Darüber hinaus, auch darin war man sich in der Runde weitestgehend einig, müsse man den Wissenschaftsjournalismus weiter stärken. Nach wie vor, so brachte es Volker Stollorz vom Science Media Center in die Diskussion ein, gebe es in den Redaktionen großer Medienhäuser zu wenige ausgebildete Wissenschaftsjournalistinnen und -journalisten, die Forschung und Forschungsdiskurse anschaulich und ausgewogen einordnen und erklären könnten. Ein Verstehen der Möglichkeiten und Grenzen technischer Innovationen sei ohne medial vermitteltes Wissen jedoch nicht möglich, das bestätigten auch die beiden Mitdiskutierenden Gaby Christ-Devlin (Bayerisches Staatsministerium für Wissenschaft und Kunst) und Karen Köhler (Bayer AG).

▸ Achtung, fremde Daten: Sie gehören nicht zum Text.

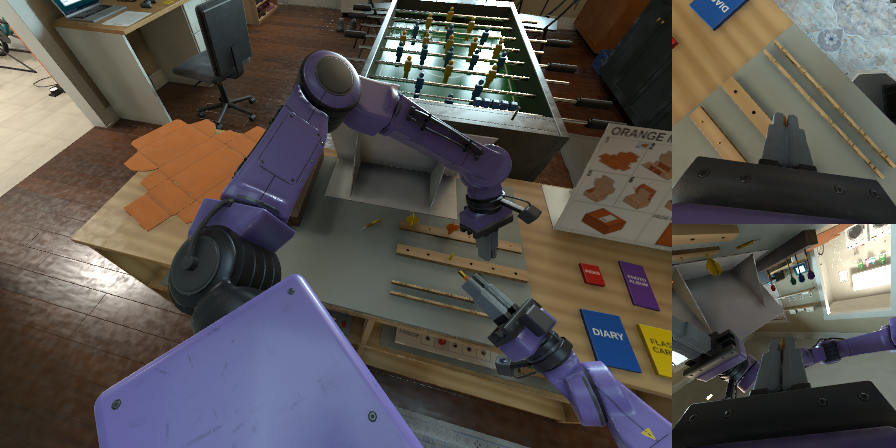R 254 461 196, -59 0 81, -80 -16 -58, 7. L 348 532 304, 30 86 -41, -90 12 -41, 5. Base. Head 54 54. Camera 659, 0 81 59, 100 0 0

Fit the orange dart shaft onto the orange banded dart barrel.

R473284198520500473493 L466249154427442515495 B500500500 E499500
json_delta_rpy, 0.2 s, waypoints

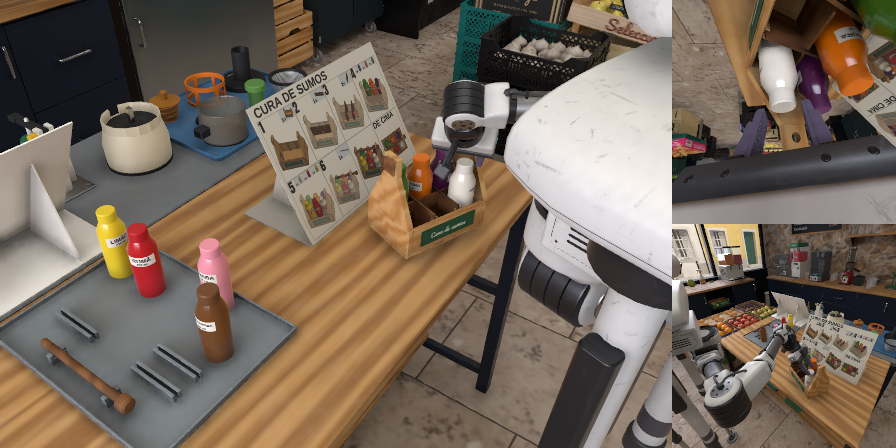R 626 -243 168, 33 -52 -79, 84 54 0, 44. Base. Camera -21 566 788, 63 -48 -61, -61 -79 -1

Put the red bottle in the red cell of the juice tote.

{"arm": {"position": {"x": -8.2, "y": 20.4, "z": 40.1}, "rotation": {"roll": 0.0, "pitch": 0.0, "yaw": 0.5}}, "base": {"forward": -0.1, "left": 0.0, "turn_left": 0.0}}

O-Töne aus der Podiumsdiskussion II
Durch die Digitalisierung hat sich die Topologie der Kommunikation komplett verändert. Die sogenannte ‚many-to-many-Kommunikation‘ macht es möglich: Alle können senden, teilweise mit riesiger Reichweite. Das sorgt aber auch dafür, dass sich ungeprüfte oder falsche Informationen schnell und weit verbreiten. Das ist gefährlich für die Debatten, die wir führen.

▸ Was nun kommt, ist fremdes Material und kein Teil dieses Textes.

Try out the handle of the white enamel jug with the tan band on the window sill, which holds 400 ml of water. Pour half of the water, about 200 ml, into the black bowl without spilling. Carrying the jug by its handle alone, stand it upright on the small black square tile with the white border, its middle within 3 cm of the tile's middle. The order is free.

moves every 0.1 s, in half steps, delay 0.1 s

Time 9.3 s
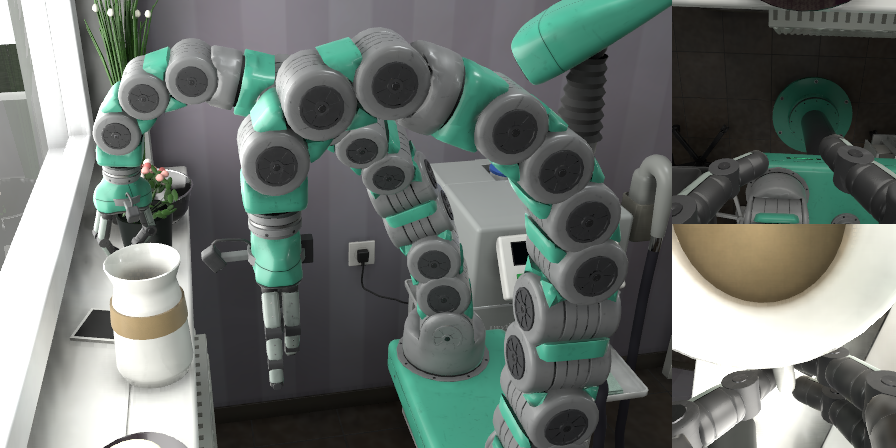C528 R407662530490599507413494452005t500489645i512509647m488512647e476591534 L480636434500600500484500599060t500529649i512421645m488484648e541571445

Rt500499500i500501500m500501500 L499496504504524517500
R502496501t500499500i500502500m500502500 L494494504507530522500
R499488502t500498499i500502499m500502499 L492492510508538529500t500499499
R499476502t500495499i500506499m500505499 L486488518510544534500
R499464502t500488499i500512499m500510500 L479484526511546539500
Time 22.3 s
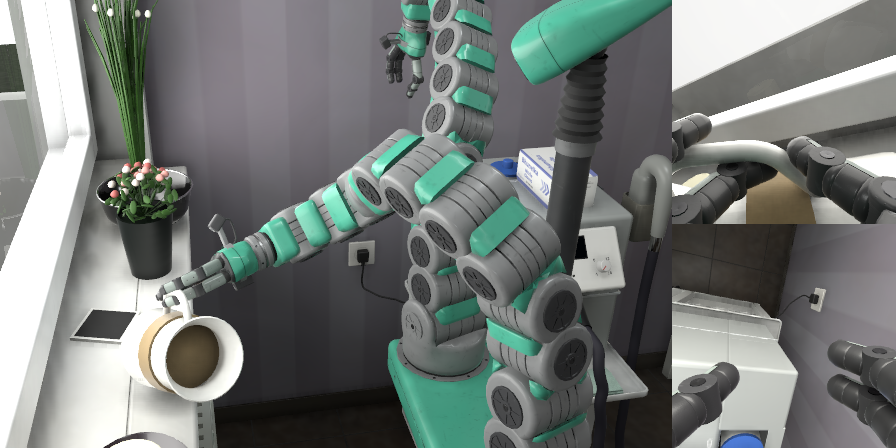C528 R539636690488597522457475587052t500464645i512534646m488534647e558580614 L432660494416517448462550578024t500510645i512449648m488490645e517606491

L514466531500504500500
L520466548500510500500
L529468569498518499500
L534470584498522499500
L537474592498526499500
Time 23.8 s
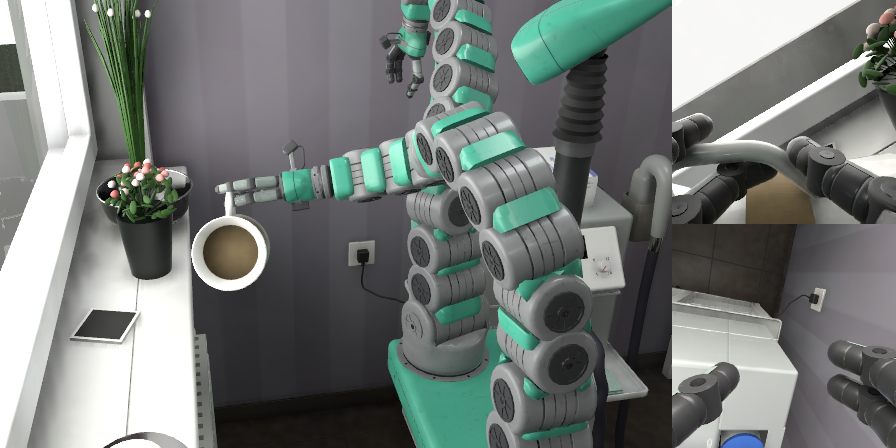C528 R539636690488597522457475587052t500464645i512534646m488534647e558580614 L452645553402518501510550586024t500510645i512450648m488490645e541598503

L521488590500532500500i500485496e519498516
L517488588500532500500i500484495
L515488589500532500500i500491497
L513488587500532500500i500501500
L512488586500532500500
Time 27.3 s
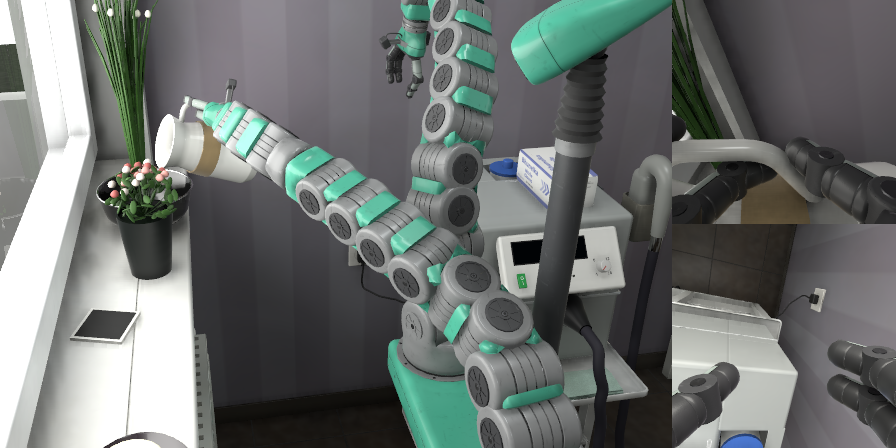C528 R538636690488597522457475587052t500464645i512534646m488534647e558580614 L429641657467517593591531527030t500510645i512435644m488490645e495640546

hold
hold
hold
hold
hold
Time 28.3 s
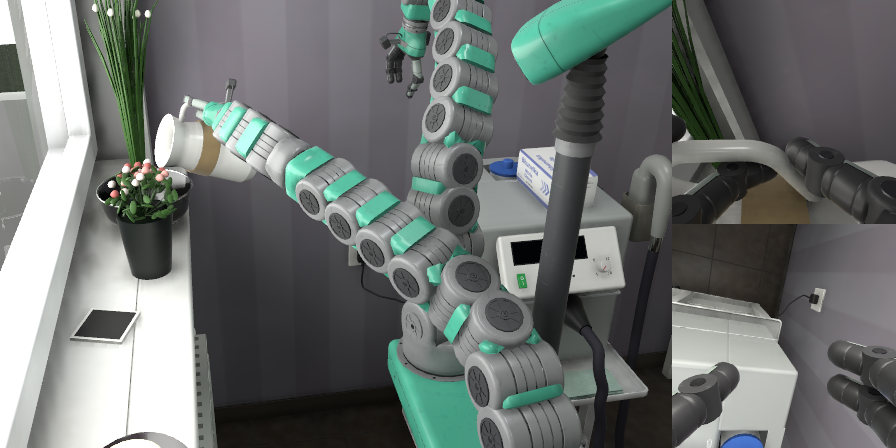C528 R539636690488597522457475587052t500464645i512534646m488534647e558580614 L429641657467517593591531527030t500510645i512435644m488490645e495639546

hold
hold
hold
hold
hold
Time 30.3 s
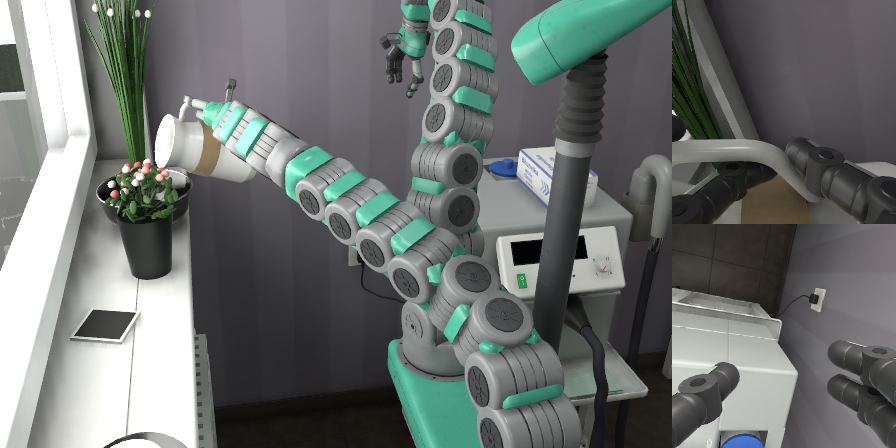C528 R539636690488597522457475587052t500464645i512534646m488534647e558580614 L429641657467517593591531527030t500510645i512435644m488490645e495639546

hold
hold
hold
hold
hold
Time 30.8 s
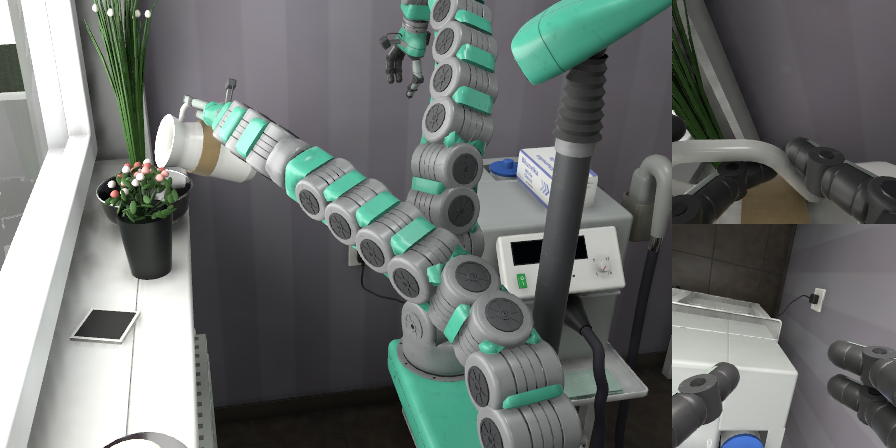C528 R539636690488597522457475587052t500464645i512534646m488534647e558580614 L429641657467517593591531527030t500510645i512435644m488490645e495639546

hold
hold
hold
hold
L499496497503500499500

Volker Stollorz (Science Media Center)
Der von Herrn Staatsminister Blume angekündigte Science Communication Hub soll unter anderem innovative Formate der Wissenschaftskommunikation in Bayern weiterentwickeln. Neben der Vernetzung von Organisationen und Akteuren, die vor ähnlichen Herausforderungen bei der Wissenschaftskommunikation stehen, wollen wir so auch mit Menschen in Kontakt treten, die sich bislang nicht sonderlich für die Wissenschaft interessieren, und sie in die Weiterentwicklung der Wissenschaftskommunikation einbeziehen.
Gaby Christ-Devlin (Bayerisches Staatsministerium für Wissenschaft und Kunst)

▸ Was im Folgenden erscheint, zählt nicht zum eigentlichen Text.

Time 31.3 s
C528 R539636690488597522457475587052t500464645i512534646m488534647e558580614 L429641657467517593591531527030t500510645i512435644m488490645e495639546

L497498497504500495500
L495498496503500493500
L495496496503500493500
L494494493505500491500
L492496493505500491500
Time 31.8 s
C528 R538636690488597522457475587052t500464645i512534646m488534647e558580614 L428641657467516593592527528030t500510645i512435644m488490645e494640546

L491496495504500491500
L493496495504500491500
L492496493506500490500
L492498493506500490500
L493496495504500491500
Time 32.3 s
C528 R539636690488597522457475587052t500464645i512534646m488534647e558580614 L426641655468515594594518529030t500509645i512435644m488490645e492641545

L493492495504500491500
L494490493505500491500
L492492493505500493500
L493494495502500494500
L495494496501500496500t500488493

Unsere WissenschaftlerInnen nutzen ihre eigenen Kanäle und Formate für die Wissenschaftskommunikation. LinkedIn-Posts, Podcasts oder Video-Formate – damit erreichen wir zwar meist nur kleinere Zielgruppen. Aber wir haben festgestellt, dass diese Kommunikation nachhaltiger ist, als wenn wir über unsere globalen Kanäle gehen.